Utilizing panel data on flood damage and climate conditions at the municipal-level in Korea, this study employs an econometric method to quantify the causal effects of facility installations on flood damages. The major findings and conclusions of this analysis are summarized as follows. First, rainfall runoff storage facilities demonstrate substantial effectiveness in reducing flood damages. In the full sample analysis, total flood damages decreased by approximately 71.7%, with statistically significant reductions observed across various damage categories, including buildings, public facilities, agricultural lands, and livestock facilities. When the analysis was limited to urban municipalities excluding rural areas, the total flood damages declined by approximately 81.0%. These results clearly indicate that rainfall runoff storage facilities effectively achieve their intended objective of urban flood mitigation. Second, sewage retention facilities exhibit relatively limited flood mitigation effectiveness. Statistically significant damage reductions were observed only for building damages, while the effects on total damages, public facility damages, agricultural land damages, and livestock facility damages were statistically insignificant. The limited effectiveness may arise from the multifunctional nature of sewage retention facilities, which focus not only on flood mitigation but also water quality improvement and wastewater reuse. In addition, their generally smaller storage capacities relative to rainfall runoff storage facilities may constrain the ability to significantly mitigate damages during severe flood events. Third, climatic variables―annual total precipitation and maximum daily rainfall intensity―emerge as critical determinants of flood damages.
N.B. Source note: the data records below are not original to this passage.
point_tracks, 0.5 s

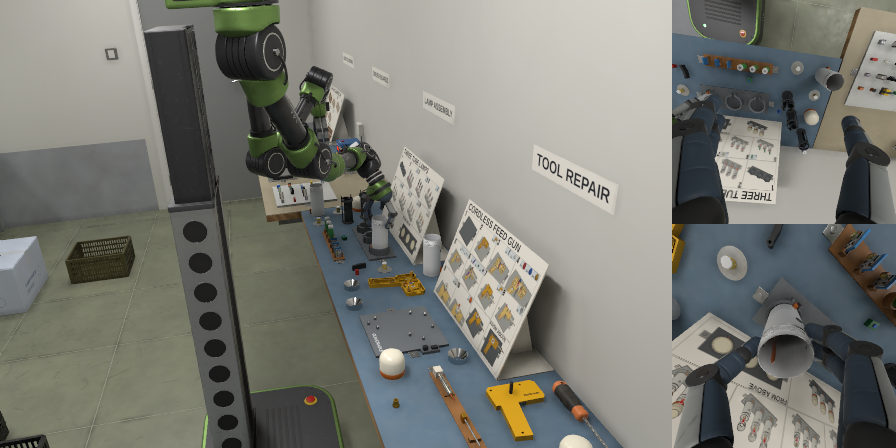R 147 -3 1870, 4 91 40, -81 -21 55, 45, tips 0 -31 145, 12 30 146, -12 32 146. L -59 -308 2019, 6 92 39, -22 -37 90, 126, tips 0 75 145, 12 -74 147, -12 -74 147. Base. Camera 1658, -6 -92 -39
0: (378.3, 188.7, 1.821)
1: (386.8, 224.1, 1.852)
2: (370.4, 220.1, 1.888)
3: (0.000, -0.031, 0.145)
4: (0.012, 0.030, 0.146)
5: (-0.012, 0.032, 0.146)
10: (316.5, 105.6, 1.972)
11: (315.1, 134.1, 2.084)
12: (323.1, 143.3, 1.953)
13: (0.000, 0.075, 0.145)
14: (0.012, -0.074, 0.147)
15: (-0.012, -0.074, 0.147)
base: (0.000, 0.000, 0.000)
In particular, the maximum daily rainfall intensity exhibited substantial positive correlations across all damage categories, highlighting that short-duration, high-intensity rainfall events significantly exceed drainage and sewer system capacities, thereby causing severe flooding. This finding suggests that future facility policies should focus not only on increasing storage capacities but also on enhancing drainage infrastructure to effectively cope with intensified rainfall patterns under climate change.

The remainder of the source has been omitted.